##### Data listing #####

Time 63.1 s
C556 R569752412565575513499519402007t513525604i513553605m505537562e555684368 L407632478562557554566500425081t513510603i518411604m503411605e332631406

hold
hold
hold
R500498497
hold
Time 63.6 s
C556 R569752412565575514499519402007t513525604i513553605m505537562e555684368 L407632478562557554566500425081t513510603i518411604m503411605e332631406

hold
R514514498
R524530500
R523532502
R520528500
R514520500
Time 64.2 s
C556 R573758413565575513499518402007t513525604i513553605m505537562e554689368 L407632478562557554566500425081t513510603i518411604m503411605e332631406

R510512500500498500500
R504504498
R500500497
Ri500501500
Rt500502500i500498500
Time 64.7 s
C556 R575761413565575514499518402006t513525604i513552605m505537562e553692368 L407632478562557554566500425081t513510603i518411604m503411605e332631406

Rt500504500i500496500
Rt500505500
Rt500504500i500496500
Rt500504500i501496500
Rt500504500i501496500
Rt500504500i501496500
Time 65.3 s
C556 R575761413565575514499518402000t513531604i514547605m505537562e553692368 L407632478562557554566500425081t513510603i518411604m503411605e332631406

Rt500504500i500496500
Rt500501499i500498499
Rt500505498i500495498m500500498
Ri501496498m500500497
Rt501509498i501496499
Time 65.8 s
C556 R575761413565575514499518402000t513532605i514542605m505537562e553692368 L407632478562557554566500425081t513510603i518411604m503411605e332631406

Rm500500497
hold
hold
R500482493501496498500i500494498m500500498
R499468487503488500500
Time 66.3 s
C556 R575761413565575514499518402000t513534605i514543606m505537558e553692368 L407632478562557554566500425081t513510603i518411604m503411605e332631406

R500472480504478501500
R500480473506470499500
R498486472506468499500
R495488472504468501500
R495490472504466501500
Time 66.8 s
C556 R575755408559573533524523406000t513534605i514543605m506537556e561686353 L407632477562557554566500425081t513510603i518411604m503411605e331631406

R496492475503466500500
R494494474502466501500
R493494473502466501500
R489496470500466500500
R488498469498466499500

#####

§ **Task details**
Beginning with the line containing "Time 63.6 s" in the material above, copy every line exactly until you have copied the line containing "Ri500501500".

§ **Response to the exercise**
Time 63.6 s
C556 R569752412565575514499519402007t513525604i513553605m505537562e555684368 L407632478562557554566500425081t513510603i518411604m503411605e332631406

hold
R514514498
R524530500
R523532502
R520528500
R514520500
Time 64.2 s
C556 R573758413565575513499518402007t513525604i513553605m505537562e554689368 L407632478562557554566500425081t513510603i518411604m503411605e332631406

R510512500500498500500
R504504498
R500500497
Ri500501500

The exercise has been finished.